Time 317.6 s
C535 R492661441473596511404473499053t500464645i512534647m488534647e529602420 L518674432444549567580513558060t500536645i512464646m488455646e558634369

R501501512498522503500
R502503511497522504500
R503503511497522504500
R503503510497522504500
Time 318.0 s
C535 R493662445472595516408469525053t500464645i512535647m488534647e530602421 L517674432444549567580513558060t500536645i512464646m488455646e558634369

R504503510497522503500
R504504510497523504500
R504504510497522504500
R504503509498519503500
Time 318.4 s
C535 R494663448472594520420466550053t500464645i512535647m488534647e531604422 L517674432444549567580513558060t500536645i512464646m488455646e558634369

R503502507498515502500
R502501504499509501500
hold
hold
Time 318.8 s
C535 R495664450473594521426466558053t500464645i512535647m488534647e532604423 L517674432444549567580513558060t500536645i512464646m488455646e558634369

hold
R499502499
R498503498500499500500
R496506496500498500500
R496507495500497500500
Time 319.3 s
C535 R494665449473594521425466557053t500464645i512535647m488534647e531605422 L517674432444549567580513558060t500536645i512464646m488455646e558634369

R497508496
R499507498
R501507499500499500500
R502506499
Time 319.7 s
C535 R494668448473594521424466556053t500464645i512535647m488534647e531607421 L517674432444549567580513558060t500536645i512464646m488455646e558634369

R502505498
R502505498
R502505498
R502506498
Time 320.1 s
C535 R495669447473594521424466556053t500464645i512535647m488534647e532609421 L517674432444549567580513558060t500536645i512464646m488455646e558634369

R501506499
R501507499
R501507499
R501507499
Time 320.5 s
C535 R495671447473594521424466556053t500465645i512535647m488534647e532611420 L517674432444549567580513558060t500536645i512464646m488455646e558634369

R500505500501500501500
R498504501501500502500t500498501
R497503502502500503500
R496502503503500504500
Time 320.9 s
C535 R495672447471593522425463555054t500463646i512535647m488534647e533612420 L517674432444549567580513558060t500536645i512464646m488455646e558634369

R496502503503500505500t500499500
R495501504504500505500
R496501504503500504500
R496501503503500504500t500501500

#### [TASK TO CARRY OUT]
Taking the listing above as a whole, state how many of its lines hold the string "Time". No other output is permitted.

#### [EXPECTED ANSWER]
9